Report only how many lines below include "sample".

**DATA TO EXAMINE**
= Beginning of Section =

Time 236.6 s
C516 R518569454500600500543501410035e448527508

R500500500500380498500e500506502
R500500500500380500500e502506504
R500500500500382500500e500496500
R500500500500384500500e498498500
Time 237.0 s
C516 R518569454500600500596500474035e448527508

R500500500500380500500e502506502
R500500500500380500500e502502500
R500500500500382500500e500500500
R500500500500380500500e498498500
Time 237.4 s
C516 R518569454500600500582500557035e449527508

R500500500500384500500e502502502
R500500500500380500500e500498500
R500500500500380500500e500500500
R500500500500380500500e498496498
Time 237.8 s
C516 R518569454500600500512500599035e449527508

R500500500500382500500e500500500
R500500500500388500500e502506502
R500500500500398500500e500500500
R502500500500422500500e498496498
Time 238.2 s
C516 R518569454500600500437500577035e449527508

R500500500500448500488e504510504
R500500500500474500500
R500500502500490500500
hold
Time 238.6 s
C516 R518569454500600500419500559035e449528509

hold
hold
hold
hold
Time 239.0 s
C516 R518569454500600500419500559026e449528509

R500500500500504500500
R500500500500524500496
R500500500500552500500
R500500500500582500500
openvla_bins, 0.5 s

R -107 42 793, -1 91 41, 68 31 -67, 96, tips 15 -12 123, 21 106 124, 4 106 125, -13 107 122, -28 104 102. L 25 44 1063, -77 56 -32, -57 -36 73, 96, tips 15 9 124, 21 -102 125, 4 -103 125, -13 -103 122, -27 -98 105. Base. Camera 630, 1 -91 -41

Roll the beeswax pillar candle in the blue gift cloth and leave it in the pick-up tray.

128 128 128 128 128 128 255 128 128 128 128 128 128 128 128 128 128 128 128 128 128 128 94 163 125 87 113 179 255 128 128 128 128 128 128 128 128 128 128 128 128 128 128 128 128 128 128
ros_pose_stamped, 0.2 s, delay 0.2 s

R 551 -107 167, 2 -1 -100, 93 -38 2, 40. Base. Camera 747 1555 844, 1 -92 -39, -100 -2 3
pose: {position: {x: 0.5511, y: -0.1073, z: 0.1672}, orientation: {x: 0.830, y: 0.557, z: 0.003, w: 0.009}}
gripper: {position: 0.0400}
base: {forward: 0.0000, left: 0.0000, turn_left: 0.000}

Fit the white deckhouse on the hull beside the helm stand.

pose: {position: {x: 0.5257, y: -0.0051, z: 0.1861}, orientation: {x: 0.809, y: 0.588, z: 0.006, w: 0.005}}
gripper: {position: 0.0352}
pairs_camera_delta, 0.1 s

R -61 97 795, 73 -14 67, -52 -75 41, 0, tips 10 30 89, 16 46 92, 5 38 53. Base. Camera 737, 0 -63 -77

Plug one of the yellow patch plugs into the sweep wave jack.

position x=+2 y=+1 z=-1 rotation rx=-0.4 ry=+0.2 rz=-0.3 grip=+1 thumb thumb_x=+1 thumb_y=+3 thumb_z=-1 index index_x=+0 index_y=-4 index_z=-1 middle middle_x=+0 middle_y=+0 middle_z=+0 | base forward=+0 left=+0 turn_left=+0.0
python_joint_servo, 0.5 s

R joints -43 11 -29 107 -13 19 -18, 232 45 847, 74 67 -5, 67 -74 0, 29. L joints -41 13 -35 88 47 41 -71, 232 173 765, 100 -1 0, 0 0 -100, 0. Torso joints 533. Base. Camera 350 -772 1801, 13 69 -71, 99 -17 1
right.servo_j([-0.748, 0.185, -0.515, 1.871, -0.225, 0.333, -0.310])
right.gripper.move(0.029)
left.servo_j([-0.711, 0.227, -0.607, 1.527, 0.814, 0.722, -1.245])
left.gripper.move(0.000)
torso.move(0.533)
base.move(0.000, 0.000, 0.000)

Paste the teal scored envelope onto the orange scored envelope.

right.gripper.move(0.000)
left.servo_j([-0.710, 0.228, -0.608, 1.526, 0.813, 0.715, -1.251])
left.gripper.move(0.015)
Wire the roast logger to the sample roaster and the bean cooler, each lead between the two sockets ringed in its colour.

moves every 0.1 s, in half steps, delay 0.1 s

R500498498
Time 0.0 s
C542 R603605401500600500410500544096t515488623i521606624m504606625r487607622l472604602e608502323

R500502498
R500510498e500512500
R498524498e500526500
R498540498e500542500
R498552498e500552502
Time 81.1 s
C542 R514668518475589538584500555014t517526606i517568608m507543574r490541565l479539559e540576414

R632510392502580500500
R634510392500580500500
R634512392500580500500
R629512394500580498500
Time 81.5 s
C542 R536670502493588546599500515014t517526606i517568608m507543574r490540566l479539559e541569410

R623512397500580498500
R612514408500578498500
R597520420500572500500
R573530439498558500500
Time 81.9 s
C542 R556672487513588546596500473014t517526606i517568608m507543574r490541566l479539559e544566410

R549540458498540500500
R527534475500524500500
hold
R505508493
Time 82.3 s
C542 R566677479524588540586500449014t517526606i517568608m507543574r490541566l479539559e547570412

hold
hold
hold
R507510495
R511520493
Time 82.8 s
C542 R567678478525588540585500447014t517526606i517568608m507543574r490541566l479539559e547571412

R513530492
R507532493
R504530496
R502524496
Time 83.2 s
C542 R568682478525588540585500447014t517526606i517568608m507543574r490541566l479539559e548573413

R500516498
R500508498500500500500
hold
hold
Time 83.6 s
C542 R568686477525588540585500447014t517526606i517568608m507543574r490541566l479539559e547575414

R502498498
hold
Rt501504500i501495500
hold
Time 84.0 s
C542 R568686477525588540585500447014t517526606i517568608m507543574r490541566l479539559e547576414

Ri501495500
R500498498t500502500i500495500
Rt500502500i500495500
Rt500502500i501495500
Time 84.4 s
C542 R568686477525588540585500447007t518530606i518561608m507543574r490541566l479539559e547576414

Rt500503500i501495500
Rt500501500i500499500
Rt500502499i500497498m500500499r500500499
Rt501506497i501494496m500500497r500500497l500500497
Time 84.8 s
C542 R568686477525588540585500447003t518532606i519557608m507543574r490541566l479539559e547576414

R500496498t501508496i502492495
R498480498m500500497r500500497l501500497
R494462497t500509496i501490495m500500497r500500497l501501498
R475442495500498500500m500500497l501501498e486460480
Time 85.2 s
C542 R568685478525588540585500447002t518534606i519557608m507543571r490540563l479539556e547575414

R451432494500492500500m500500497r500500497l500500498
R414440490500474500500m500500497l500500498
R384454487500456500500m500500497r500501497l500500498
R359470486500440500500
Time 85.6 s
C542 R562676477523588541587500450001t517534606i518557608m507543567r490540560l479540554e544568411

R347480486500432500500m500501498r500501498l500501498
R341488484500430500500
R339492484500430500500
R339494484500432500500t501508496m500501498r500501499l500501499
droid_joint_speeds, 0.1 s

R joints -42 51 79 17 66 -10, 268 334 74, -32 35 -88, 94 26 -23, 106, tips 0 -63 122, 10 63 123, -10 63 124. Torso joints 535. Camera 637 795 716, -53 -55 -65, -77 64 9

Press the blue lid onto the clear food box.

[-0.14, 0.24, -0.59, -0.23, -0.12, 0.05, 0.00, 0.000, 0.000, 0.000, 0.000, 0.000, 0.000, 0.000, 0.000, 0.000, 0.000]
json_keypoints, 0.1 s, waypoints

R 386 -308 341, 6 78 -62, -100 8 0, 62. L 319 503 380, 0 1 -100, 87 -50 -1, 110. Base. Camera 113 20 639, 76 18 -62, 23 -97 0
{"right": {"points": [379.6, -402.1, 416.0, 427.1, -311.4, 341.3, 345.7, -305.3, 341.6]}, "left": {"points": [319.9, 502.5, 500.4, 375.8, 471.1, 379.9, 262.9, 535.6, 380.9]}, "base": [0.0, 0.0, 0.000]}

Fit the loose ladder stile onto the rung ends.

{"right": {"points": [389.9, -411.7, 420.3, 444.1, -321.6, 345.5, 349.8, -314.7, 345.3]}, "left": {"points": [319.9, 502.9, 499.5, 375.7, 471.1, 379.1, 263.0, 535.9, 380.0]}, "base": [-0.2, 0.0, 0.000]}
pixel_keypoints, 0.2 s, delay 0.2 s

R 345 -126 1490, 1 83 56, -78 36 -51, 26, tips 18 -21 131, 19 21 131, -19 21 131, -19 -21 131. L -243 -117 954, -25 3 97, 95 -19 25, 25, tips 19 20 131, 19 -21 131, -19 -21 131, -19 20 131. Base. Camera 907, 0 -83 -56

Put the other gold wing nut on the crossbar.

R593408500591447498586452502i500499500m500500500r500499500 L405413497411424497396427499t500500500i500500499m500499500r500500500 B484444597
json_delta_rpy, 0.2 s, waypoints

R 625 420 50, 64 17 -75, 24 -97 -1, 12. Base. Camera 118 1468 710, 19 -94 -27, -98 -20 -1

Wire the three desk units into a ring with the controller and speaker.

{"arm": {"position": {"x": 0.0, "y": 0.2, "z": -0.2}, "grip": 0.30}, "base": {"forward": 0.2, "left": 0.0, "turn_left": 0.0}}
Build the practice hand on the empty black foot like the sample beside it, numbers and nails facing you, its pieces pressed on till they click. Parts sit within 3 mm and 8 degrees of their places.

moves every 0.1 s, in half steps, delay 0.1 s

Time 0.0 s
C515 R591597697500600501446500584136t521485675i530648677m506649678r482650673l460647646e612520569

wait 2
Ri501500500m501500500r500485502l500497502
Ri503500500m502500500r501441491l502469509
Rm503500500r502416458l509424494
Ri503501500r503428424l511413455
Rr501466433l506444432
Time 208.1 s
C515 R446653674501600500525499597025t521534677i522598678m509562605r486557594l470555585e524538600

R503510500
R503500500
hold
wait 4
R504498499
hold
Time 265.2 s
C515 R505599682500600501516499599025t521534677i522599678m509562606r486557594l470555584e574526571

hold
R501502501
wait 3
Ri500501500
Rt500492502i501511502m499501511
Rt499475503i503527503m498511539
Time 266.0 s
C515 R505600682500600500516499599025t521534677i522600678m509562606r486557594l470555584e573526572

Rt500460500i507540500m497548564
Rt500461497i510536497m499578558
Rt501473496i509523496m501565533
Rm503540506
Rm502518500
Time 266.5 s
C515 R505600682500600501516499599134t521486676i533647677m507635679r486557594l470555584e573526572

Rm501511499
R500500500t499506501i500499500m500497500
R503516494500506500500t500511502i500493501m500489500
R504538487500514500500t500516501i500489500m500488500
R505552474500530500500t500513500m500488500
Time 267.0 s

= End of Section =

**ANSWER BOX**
2